I need to downsample, or "thin", a large data set: 275 MB CSV file consisting of 10 Million data points. Each data point is a time,voltage
pair formatted (for example) as follows:
3.387903904E-04,2.68E-02
or, 338.79 usec, 0.0268 volts
The data were generated during a measurement on an oscilloscope. Following is a screen shot of the full measurement:
The duration of the full measurement pictured above is 2 msec. Time is the horizontal axis, voltage is the vertical axis. The oscilloscope recorded a measurement every 0.2 nsec (2-10 sec); thus, 107 data points in the full measurement. The voltage ranged from a nominal 0 volts to a nominal +5 volts.
I need to reduce the size of this data set "substantially" (99.9% or more) without losing the prominent features. Rather than obfuscate this question with a lot of information that may be irrelevant to a proposed downsampling/thinning approach, I will let the comments determine what information is required.
However, I will add this: Referring to the Figure below, the data points leading up to the trigger may be represented by only two (2) data points: one at the origin, the other (approx) 200usec later at the "trigger point". The data set contains 106 data points during this interval. Similarly, there are other "long" periods of near zero changes in voltage that may be represented by only two (2) data points.
As my original question was CLOSED because it was judged to be requesting an opinion, I have completely overhauled and re-written this question in a bid to have it RE-OPENED. And in a further effort to avoid the opinion label, my question is now as follows:
How would I go about using awk
or mlr
to downsample or "thin" the dataset described above?

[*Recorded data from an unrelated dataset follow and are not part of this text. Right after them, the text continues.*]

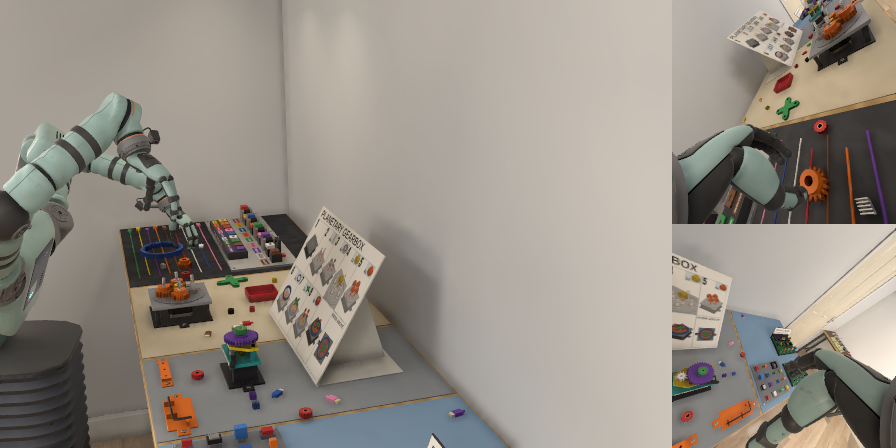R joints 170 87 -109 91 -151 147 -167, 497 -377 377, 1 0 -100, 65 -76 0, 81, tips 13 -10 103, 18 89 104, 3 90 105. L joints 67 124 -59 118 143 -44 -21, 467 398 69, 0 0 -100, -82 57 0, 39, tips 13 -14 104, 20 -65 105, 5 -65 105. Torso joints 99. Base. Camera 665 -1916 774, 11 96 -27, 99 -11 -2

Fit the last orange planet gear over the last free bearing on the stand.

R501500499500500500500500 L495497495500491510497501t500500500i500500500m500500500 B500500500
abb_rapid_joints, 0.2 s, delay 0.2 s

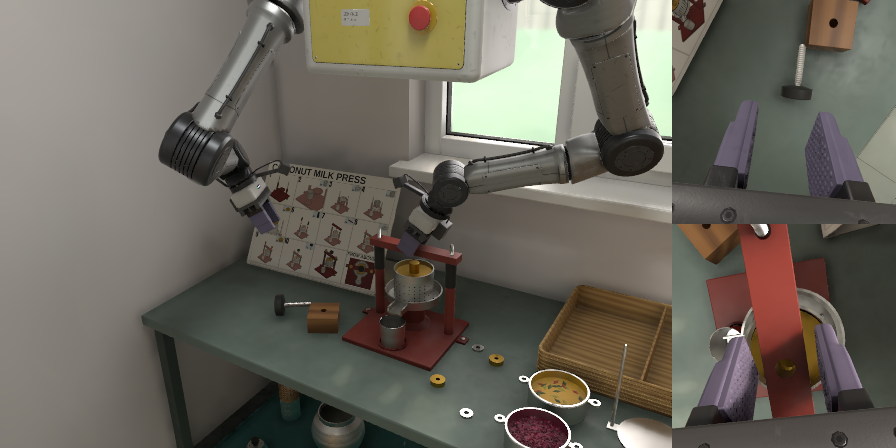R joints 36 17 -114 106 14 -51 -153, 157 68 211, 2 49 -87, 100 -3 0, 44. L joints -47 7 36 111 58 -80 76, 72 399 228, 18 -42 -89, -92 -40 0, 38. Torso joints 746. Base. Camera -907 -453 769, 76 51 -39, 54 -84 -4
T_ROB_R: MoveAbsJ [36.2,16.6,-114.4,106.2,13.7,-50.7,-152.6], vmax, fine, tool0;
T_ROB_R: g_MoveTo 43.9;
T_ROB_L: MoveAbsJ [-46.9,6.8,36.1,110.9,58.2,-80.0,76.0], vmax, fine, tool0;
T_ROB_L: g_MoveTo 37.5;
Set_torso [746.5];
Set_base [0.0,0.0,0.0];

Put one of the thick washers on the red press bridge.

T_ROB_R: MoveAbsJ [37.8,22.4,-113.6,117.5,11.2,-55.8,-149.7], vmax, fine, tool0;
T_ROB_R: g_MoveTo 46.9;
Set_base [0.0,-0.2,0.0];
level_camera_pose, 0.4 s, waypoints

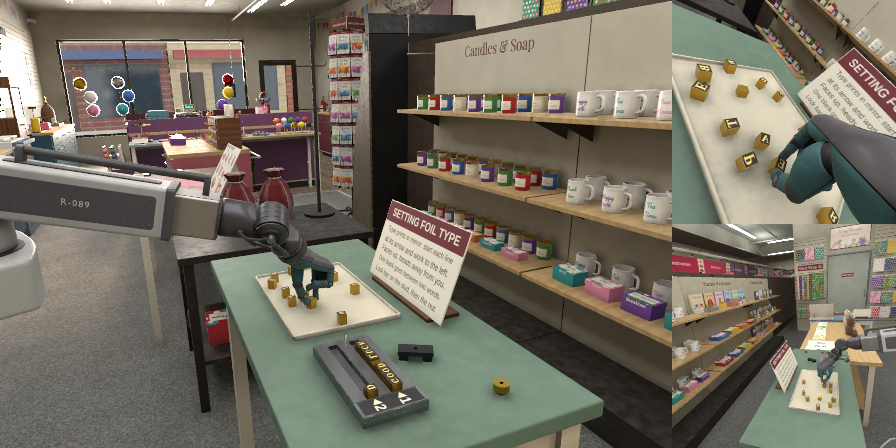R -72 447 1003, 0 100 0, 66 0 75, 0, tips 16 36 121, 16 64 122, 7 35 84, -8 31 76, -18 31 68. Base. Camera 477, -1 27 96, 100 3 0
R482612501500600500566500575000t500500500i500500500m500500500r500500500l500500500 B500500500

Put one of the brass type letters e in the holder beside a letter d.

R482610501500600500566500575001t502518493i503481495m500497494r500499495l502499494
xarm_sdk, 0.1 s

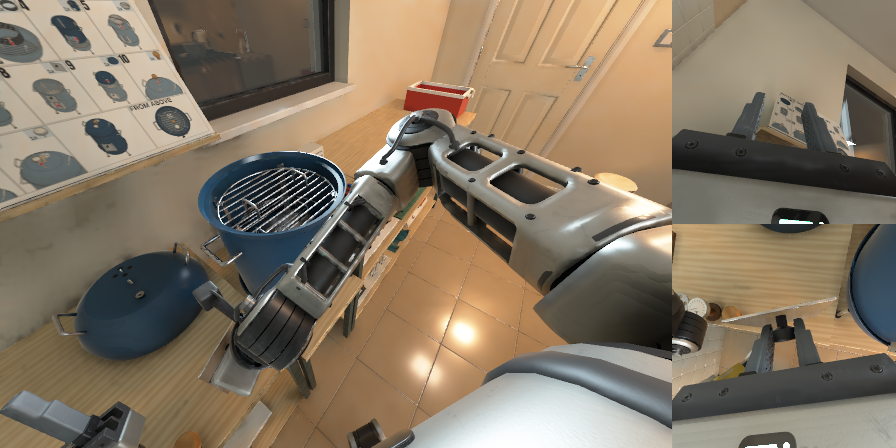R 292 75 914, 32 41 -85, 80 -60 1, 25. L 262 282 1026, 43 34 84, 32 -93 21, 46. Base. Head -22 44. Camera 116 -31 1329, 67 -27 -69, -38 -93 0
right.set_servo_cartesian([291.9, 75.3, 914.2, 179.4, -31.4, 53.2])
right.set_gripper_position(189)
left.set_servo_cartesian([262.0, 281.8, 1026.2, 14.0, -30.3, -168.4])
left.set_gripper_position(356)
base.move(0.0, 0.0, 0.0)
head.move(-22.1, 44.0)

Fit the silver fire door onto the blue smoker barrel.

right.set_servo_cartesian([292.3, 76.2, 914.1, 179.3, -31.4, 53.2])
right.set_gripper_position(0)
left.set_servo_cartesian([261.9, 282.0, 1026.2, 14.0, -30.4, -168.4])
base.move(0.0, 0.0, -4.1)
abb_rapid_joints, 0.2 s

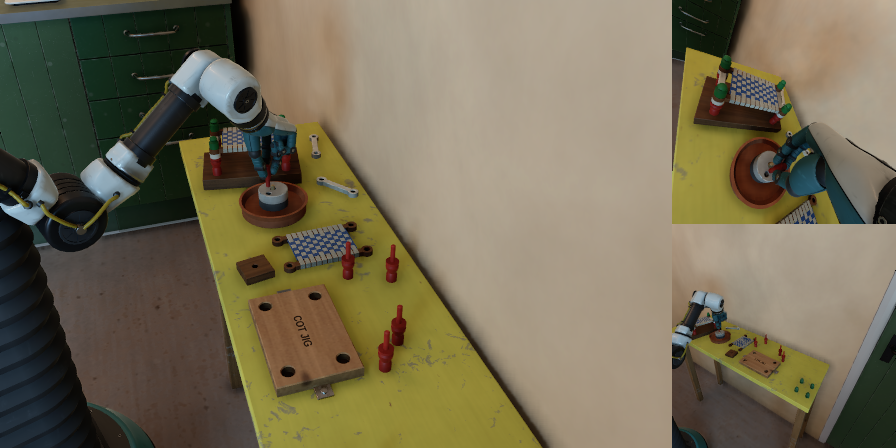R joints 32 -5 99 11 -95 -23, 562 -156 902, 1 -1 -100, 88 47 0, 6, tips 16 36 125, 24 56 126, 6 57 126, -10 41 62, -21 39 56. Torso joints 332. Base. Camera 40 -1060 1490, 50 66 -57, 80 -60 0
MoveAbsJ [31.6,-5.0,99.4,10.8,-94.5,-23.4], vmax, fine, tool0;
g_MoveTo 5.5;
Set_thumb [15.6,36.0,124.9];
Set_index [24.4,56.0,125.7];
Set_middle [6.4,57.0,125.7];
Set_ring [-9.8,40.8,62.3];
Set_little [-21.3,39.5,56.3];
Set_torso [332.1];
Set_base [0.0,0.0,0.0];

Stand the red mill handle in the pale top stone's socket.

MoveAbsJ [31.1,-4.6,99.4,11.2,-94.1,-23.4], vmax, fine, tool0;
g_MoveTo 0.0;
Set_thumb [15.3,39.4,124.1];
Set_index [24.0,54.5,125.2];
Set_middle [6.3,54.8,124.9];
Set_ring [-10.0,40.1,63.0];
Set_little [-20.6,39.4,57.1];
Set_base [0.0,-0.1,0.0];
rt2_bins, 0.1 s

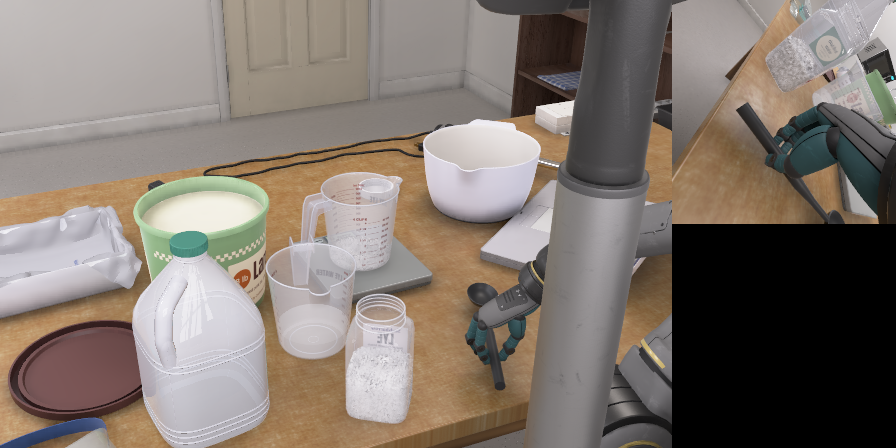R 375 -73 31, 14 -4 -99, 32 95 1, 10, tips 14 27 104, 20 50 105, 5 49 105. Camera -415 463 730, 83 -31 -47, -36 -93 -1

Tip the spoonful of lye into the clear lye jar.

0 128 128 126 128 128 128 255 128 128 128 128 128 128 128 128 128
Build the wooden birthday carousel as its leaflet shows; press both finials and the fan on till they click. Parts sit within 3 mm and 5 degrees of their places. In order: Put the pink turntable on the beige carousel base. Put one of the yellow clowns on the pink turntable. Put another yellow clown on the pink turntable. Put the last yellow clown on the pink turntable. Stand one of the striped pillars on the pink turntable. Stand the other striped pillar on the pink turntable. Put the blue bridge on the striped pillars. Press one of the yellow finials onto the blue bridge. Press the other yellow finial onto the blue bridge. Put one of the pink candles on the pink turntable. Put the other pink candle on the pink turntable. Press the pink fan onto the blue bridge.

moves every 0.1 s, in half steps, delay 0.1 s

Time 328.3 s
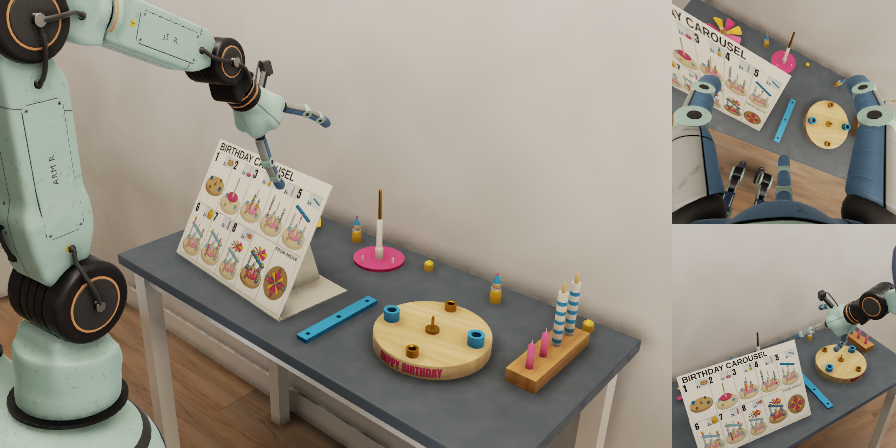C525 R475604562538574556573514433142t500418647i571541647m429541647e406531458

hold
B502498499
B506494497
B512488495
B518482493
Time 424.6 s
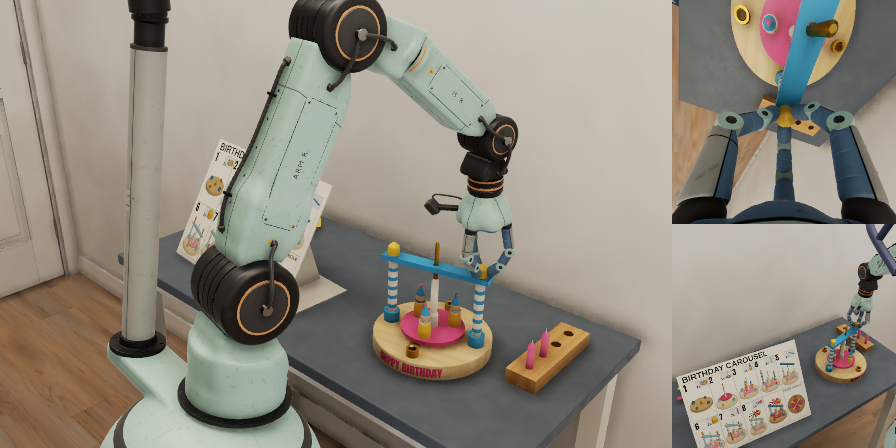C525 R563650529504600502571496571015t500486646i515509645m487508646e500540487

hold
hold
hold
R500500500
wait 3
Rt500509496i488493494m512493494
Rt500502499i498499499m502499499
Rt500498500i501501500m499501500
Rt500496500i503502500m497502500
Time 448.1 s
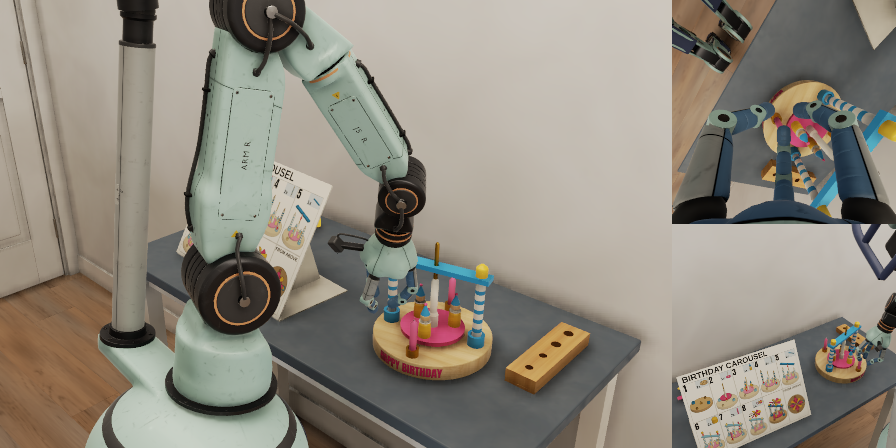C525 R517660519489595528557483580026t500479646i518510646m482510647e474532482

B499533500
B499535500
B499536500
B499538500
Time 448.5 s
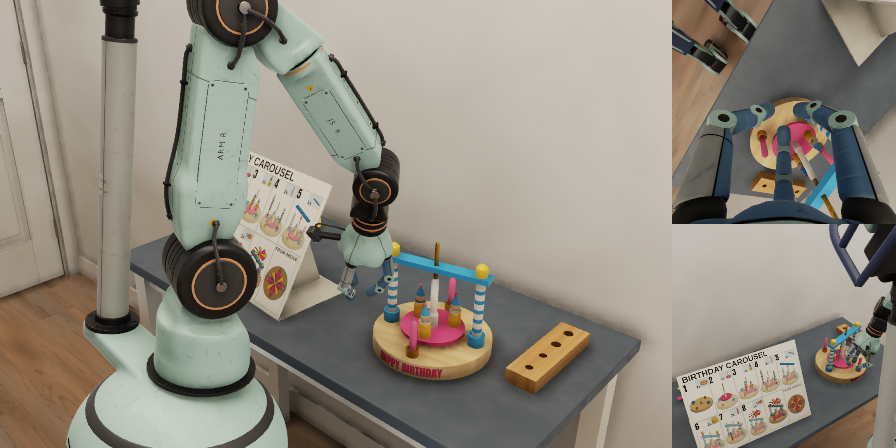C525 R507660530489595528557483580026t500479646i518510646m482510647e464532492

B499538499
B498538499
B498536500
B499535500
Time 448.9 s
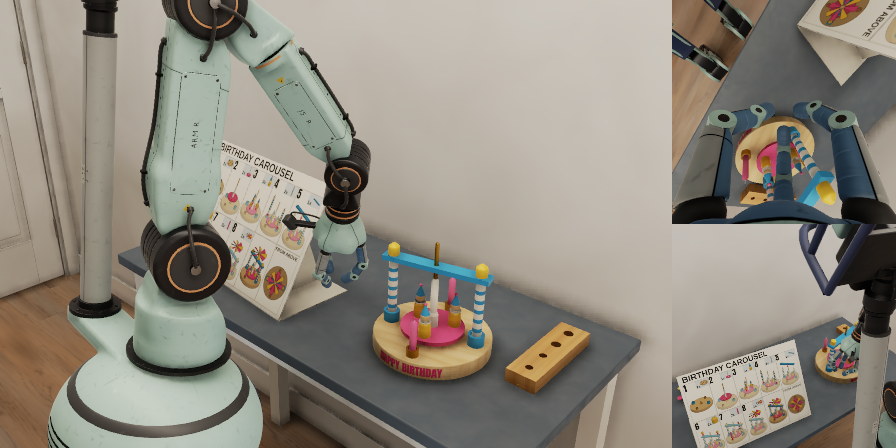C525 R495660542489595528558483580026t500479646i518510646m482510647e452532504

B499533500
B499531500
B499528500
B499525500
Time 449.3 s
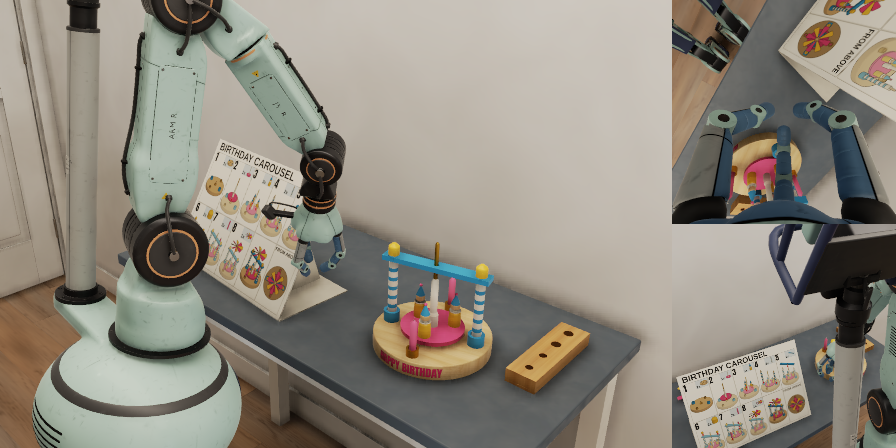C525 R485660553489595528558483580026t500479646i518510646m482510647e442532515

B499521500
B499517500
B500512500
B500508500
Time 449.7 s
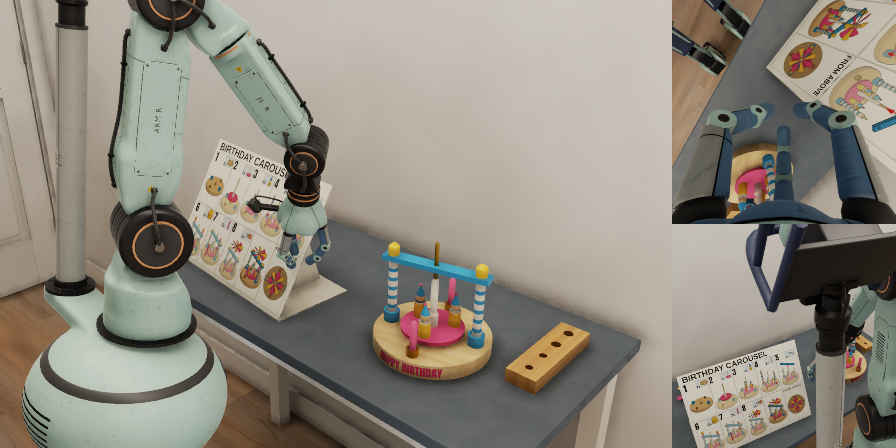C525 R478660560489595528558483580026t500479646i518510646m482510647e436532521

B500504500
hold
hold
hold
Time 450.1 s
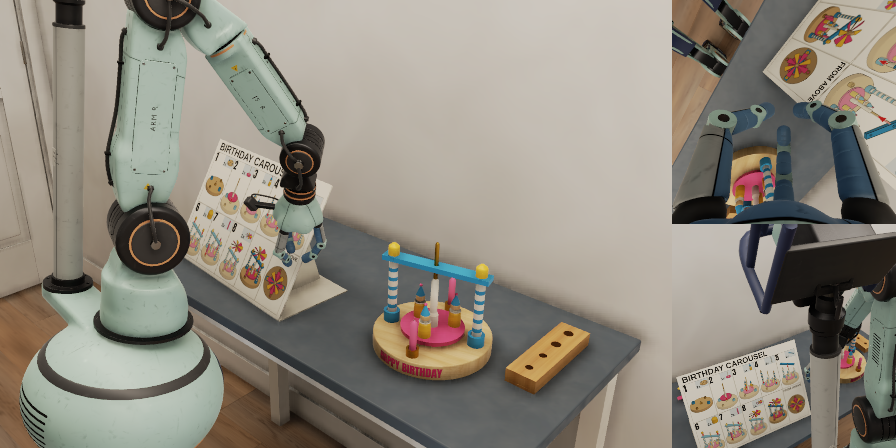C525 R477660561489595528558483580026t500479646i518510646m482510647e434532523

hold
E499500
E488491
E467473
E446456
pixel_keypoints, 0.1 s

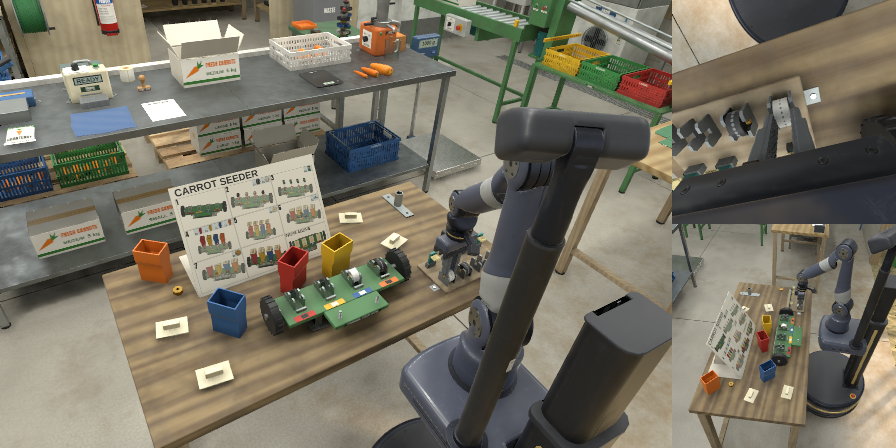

Some notes follow that may or may not be pertinent to a proposed answer.
NOTES:
I looked at two algorithms for downsampling: RDP, and VW. It's not clear to me that these algorithms will "thin" the data set sufficiently, but I'll happily consider an answer based on either of these algorithms - or any others.
It will be apparent to most, but just in case: A useful answer must capture not only "low-to-high" (0 volt-to-5 volt) transitions, but "high-to-low" (5 volt-to-0 volt) transitions as well.
A simplistic threshold approach may not be a useful answer because:
During the transition process from "low-to-high" or "high-to-low", there may be many intermediate steps of varying voltage values. Some sort of "look-ahead" function may be required to determine the next data point to be included in the "thinned" data set.